The agency also reasonably determined that Wang’s
testimony was not credible. As the IJ noted, the
petitioners had difficulty setting out the dates on which
events happened, supporting the IJ’s conclusion that Wang
was not testifying about her own experiences but repeating a
learned story. Indeed, Wang’s testimony regarding her date
of entry was contradicted by the testimony of other
witnesses, she gave inconsistent testimony regarding the
dates of her medical care, and she was unable to provide the
correct year of her son’s birth even after being provided an
opportunity to clarify. Such inconsistencies are sufficient
grounds for an adverse credibility determination. 8 U.S.C.
7
§ 1158(b)(1)(B)(iii); Xiu Xia Lin v. Mukasey,
534 F.3d 162,
167 (2d Cir. 2008). Wang’s explanation that she was
confused does not compel the conclusion that she was
testifying truthfully. See Majidi v. Gonzales,
430 F.3d 77,
80 (2d Cir. 2005). Wang’s manner suggested that she was
unsure of her story, gave tentative answers to questions,
and changed her answer after guidance from the attorney,
also supports the adverse credibility finding. See
id. at
81 n.1.
Contrary to the petitioners’ argument, the IJ’s
corroboration finding was not erroneous, as the IJ never
stated that such documents would have been necessary to meet
her burden of proof, only that without such evidence she had
not rehabilitated her otherwise incredible testimony. See
Biao
Yang, 496 F.3d at 273. In addition, as the IJ found,
Wang’s medical records were based entirely on her own
statements and did not indicate whether the abortion was
involuntary, and thus were not sufficient to rehabilitate
her testimony. See Xiao Ji
Chen, 471 F.3d at 342.
Ultimately, the IJ’s evaluation of Yang’s testimony and
demeanor provides substantial evidence in support of the
agency’s adverse credibility determination, and the IJ
8
reasonably found that Yang’s corroborative evidence did not
rehabilitate her questionable testimony. See 8 U.S.C.

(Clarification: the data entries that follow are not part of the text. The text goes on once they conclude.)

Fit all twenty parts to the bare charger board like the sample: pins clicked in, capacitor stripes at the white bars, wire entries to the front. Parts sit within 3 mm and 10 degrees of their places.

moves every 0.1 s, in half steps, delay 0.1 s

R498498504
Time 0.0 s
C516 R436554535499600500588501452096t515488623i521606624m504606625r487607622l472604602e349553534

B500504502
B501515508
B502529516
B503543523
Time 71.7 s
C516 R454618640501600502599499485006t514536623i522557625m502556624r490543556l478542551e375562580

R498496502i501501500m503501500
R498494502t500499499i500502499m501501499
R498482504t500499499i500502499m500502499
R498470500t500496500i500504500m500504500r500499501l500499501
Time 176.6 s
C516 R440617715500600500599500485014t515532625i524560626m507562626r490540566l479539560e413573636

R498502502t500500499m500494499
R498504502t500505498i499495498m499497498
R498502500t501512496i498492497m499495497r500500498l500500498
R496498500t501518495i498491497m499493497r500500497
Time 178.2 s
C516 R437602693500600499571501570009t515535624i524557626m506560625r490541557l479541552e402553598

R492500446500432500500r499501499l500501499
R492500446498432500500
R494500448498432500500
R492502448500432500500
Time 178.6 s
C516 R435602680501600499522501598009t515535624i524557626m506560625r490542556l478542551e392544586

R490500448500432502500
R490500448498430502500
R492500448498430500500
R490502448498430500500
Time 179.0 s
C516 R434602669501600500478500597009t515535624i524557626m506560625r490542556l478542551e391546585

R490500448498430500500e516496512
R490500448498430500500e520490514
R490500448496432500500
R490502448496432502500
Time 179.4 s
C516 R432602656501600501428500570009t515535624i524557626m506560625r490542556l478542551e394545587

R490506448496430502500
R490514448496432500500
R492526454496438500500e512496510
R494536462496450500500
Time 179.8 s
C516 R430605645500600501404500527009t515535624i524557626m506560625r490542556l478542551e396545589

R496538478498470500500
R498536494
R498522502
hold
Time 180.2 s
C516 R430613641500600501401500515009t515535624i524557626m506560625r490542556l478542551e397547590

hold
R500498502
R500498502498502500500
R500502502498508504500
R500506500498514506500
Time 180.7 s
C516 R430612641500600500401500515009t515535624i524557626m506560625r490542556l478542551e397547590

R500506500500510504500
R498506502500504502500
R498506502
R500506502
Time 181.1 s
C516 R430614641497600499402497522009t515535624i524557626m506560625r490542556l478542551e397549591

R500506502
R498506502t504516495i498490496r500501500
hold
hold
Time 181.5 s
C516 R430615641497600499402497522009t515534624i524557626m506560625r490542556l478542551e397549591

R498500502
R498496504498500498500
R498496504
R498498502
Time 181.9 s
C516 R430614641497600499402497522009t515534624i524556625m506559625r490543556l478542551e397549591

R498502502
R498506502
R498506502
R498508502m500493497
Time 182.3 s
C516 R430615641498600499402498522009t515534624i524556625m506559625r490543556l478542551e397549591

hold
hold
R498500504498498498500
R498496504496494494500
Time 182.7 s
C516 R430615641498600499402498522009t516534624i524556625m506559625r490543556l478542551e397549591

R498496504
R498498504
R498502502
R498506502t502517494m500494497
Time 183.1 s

§ 1158(b)(1)(B)(iii); Biao
Yang, 496 F.3d at 273.
B. Future Persecution
Absent past persecution, the petitioners had to show
that it is more likely than not that they would be
persecuted in China. The petitioners argue that they
established a likelihood of future persecution in that they
face sterilization if they return to China because they now
have a second son, who was born since they entered the
United States. They contend that the family planning policy
is enforced against the parents of children born abroad,
arguing that this is confirmed by a letter from the Fujian
Province Population and Family Planning Commission. These
arguments are foreclosed by this Court’s decision in Jian
Hui Shao,
546 F.3d 138.
Because China’s family planning policy varies depending
on locality, the burden is on the aliens to establish that
they would personally suffer persecution on account of their
violation of the policy.
Id. at 159-62. The agency
reasonably determined that evidence of general conditions in
China did not suffice to show that they faced future
9
persecution in their locality. See
id. at 159-65. Because
the one document that petitioners rely on does not establish
that individuals with United States born children have been
or will be subjected to forcible sterilization, the agency
reasonably found that petitioners offered no individualized
evidence establishing a likelihood that they would be
persecuted.
Id.
For the foregoing reasons, the petition for review is
DISMISSED in part and DENIED in part.